Representative image of an ethanol plant
The central government's three oil marketing companies (OMCs) have floated a second tender for ethanol to supply the petrol-blending programme.

They want a total of 2.53 billion (bn) litres, for supply between February 1 and November 30. In response to the first tender, floated in September 2019, the mills offered less than a third of what the OMCs asked for. 

In the present one, Indian Oil Corporation (IOC) says it needs 1.07 bn litres, Hindustan Petroleum (HPC) 787 million and Bharat Petroleum (BPC) 672 mn litres. Made from sugarcane juice, sugar or sugar syrup, B or C heavy molasses or damaged foodgrain. 

Given the poor response to the first tender, experts doubt if the second one would succeed. Of the 5.11 bn litres asked for in the first one, mills contracted to supply only 1.56 bn. This was due to estimates of a decline in production this year, following lower cane supply.

“We would be happy if the mills achieve the ethanol quantity supplied to OMCs last year,” said Abinash Verma, director-general, India Sugar Mills Association (Isma).

 

 
In response to what mills offered in the first tender, the three OMCs had finalised a total of 1.56 bn litres, comprising 616.3 mn litres from B heavy molasses and 106 mn from cane juice.

This year's cane crop was damaged in monsoon and post-monsoon floods. Isma had reported a 26 per cent decline in sugar production at 10.86 million tonnes for the period between October 1, 2019 and January 15, 2020, as compared to 14.74 mt in the same period a year before.

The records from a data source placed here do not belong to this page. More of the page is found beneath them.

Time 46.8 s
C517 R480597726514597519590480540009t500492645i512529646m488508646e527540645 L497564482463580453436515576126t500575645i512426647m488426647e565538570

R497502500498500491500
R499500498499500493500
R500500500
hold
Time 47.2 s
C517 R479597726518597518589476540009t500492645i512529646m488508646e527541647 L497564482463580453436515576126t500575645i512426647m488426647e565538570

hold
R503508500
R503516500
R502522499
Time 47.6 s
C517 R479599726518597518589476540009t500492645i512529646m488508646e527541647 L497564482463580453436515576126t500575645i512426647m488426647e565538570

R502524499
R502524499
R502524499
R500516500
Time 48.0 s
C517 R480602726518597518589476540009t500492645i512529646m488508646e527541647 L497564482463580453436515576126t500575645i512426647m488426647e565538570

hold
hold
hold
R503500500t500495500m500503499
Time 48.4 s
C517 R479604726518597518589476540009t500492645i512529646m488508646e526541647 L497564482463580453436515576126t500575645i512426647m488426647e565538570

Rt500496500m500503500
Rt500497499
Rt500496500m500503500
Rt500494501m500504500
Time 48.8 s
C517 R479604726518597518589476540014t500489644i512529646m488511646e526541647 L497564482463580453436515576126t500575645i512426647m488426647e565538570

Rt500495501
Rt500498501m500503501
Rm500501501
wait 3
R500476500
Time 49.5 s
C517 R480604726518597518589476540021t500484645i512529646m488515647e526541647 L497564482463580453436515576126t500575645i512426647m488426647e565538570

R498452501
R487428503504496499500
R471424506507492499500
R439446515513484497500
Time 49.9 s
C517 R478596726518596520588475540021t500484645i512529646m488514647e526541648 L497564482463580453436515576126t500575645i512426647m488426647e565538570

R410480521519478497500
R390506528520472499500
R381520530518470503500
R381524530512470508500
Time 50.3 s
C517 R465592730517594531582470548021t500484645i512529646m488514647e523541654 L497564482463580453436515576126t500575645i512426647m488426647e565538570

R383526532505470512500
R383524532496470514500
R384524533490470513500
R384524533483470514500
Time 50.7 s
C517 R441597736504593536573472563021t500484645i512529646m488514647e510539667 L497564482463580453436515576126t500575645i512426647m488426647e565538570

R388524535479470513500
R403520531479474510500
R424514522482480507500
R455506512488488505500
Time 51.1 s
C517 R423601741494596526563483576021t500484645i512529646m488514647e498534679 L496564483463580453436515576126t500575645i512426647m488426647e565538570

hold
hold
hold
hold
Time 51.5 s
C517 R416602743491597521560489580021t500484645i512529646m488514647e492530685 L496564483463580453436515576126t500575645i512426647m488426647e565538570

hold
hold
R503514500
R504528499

The central government has fixed the ethanol procurement price at Rs 59 a litre, with a variation of a couple of rupees depending on proximity of supply. 

Isma data shows the OMCs floated tenders for 3.32 bn litres of ethanol in the previous cane crushing season (October 2018 – September 2019). Of which, they finalised supply for 2.39 bn and finally lifted only 1.87 bn litres.

Since they are aiming at five per cent blending, the requirement for the current season has increased. 

“A number of mills have set up independent distilleries and existing ones have expanded capacity to increase its supply in future,” said Verma. 

Vijay Banka, managing director at Dwarikesh Sugar Industries, said: “We have commissioned a new 100 klpd (kilo or thousand litres per day) distillery at our Bijnor facility in UP. The capital expenditure of approximately Rs 145 crore will enable benefits to accrue across the foreseeable future.”